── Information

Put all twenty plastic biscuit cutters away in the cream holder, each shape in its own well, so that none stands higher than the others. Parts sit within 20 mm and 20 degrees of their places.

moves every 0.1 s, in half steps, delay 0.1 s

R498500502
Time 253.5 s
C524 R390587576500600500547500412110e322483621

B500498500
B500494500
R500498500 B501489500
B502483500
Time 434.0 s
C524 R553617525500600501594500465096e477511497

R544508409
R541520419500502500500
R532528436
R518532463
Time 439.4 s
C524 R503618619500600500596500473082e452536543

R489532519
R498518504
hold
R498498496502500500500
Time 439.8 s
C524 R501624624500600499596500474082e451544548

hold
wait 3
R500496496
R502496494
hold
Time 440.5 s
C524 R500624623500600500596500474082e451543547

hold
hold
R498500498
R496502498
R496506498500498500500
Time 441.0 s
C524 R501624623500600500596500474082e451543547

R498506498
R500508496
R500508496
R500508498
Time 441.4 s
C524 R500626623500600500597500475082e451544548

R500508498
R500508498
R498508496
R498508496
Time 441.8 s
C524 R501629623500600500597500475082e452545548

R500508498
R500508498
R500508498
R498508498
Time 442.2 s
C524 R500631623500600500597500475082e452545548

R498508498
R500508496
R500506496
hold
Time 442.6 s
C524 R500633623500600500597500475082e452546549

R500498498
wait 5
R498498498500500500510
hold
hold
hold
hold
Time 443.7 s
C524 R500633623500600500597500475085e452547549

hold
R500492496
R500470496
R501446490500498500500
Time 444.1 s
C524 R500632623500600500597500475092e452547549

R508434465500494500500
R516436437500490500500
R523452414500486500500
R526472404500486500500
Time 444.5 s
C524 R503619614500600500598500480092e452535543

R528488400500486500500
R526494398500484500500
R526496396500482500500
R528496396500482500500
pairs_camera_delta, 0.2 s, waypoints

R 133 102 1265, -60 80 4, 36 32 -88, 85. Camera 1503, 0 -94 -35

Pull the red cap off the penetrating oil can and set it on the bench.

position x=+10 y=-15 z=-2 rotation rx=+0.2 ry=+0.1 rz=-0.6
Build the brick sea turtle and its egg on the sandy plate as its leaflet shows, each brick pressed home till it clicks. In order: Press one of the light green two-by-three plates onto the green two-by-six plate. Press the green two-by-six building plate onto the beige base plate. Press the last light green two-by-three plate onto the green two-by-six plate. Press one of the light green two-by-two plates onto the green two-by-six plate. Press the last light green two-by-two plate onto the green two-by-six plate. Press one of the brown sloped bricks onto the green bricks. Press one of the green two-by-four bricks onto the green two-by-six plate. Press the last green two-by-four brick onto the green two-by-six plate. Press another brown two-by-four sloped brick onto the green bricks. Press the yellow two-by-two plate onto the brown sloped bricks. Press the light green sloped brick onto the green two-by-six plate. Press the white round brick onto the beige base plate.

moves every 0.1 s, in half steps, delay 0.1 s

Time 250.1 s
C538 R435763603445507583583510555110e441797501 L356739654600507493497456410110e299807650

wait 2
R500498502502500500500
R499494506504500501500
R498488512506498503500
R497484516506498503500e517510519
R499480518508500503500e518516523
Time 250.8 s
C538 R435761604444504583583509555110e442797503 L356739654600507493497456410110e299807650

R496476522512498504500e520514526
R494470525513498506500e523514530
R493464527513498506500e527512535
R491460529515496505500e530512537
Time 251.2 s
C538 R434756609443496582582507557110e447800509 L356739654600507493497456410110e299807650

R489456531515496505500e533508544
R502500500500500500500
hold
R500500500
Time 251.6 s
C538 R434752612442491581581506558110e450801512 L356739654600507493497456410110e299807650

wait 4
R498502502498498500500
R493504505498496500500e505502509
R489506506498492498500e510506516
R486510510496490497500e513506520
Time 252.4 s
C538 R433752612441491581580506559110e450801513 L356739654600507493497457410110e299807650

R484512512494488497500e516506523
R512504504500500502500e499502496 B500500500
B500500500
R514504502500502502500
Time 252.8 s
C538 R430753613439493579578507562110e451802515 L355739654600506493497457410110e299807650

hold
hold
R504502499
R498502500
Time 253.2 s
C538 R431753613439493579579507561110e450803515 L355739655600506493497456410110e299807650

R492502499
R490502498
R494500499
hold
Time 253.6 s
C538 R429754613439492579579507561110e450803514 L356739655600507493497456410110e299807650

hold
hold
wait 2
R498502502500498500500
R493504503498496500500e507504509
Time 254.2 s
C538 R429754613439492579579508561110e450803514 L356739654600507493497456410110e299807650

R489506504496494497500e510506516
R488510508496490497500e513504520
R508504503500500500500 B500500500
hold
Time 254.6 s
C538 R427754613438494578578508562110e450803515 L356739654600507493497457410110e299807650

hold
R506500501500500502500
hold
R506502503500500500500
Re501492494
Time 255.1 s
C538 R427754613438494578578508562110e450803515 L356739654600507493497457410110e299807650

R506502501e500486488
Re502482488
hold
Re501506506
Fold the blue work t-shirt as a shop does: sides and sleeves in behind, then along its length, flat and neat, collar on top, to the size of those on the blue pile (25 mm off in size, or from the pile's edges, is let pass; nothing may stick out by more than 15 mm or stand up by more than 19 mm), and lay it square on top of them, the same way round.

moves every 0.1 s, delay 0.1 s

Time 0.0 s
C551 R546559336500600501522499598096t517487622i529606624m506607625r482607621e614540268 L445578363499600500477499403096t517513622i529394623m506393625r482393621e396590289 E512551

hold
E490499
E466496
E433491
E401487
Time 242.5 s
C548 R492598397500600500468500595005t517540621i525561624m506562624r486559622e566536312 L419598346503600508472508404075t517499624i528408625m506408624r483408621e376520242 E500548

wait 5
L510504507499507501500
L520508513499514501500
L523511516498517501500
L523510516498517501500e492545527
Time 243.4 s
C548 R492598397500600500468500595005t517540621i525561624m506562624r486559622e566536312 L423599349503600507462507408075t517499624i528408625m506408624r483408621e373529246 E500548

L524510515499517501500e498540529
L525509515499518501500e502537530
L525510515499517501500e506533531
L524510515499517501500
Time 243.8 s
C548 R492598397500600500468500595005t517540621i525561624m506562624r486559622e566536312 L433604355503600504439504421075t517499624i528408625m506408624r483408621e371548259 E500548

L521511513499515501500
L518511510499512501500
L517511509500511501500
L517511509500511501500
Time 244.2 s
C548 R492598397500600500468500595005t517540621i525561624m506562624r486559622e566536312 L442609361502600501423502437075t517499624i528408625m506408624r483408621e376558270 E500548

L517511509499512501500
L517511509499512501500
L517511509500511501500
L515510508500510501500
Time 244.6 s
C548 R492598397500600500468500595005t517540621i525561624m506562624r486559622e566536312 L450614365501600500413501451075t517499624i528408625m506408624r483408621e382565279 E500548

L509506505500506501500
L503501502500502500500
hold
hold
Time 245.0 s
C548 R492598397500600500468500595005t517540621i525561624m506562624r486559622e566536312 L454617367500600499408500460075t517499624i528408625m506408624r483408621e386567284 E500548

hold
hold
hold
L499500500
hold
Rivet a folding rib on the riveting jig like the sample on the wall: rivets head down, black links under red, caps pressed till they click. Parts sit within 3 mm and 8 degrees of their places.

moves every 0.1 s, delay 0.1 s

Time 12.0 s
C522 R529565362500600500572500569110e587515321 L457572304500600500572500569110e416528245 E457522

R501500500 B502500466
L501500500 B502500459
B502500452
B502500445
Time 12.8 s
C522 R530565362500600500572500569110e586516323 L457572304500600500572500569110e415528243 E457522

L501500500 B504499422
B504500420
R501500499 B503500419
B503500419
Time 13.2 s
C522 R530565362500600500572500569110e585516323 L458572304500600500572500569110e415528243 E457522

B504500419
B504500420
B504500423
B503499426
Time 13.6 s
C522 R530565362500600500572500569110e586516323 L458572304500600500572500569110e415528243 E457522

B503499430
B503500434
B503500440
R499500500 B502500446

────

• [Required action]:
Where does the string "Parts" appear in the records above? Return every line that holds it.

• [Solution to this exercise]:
Put all twenty plastic biscuit cutters away in the cream holder, each shape in its own well, so that none stands higher than the others. Parts sit within 20 mm and 20 degrees of their places.
Rivet a folding rib on the riveting jig like the sample on the wall: rivets head down, black links under red, caps pressed till they click. Parts sit within 3 mm and 8 degrees of their places.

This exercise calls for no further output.